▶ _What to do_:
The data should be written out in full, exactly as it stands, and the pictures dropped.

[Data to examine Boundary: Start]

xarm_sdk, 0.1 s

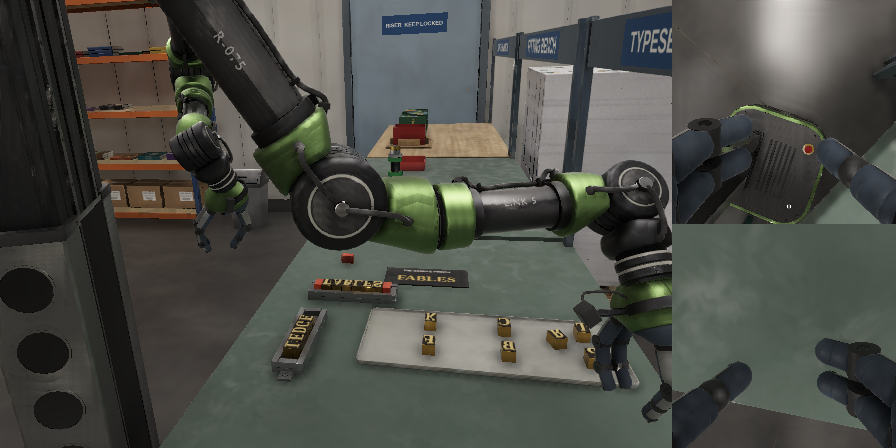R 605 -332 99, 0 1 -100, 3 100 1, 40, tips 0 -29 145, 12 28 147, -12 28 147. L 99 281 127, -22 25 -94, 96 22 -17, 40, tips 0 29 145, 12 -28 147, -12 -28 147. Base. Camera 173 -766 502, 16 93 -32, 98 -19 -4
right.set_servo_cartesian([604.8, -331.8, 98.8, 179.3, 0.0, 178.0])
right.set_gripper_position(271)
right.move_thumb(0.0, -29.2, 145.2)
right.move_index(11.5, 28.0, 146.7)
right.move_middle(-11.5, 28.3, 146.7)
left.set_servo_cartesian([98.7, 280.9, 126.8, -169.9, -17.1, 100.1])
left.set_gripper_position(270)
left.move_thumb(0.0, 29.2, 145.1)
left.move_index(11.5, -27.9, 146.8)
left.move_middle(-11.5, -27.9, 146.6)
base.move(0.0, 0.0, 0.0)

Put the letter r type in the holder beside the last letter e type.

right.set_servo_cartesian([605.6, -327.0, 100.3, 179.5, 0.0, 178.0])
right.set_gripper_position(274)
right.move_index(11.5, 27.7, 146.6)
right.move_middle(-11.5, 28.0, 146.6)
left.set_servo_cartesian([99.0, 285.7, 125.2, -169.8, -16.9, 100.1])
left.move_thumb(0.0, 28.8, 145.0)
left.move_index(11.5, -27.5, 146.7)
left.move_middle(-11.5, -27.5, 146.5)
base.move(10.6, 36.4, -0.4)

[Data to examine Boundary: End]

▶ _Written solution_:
xarm_sdk, 0.1 s

R 605 -332 99, 0 1 -100, 3 100 1, 40, tips 0 -29 145, 12 28 147, -12 28 147. L 99 281 127, -22 25 -94, 96 22 -17, 40, tips 0 29 145, 12 -28 147, -12 -28 147. Base. Camera 173 -766 502, 16 93 -32, 98 -19 -4
right.set_servo_cartesian([604.8, -331.8, 98.8, 179.3, 0.0, 178.0])
right.set_gripper_position(271)
right.move_thumb(0.0, -29.2, 145.2)
right.move_index(11.5, 28.0, 146.7)
right.move_middle(-11.5, 28.3, 146.7)
left.set_servo_cartesian([98.7, 280.9, 126.8, -169.9, -17.1, 100.1])
left.set_gripper_position(270)
left.move_thumb(0.0, 29.2, 145.1)
left.move_index(11.5, -27.9, 146.8)
left.move_middle(-11.5, -27.9, 146.6)
base.move(0.0, 0.0, 0.0)

Put the letter r type in the holder beside the last letter e type.

right.set_servo_cartesian([605.6, -327.0, 100.3, 179.5, 0.0, 178.0])
right.set_gripper_position(274)
right.move_index(11.5, 27.7, 146.6)
right.move_middle(-11.5, 28.0, 146.6)
left.set_servo_cartesian([99.0, 285.7, 125.2, -169.8, -16.9, 100.1])
left.move_thumb(0.0, 28.8, 145.0)
left.move_index(11.5, -27.5, 146.7)
left.move_middle(-11.5, -27.5, 146.5)
base.move(10.6, 36.4, -0.4)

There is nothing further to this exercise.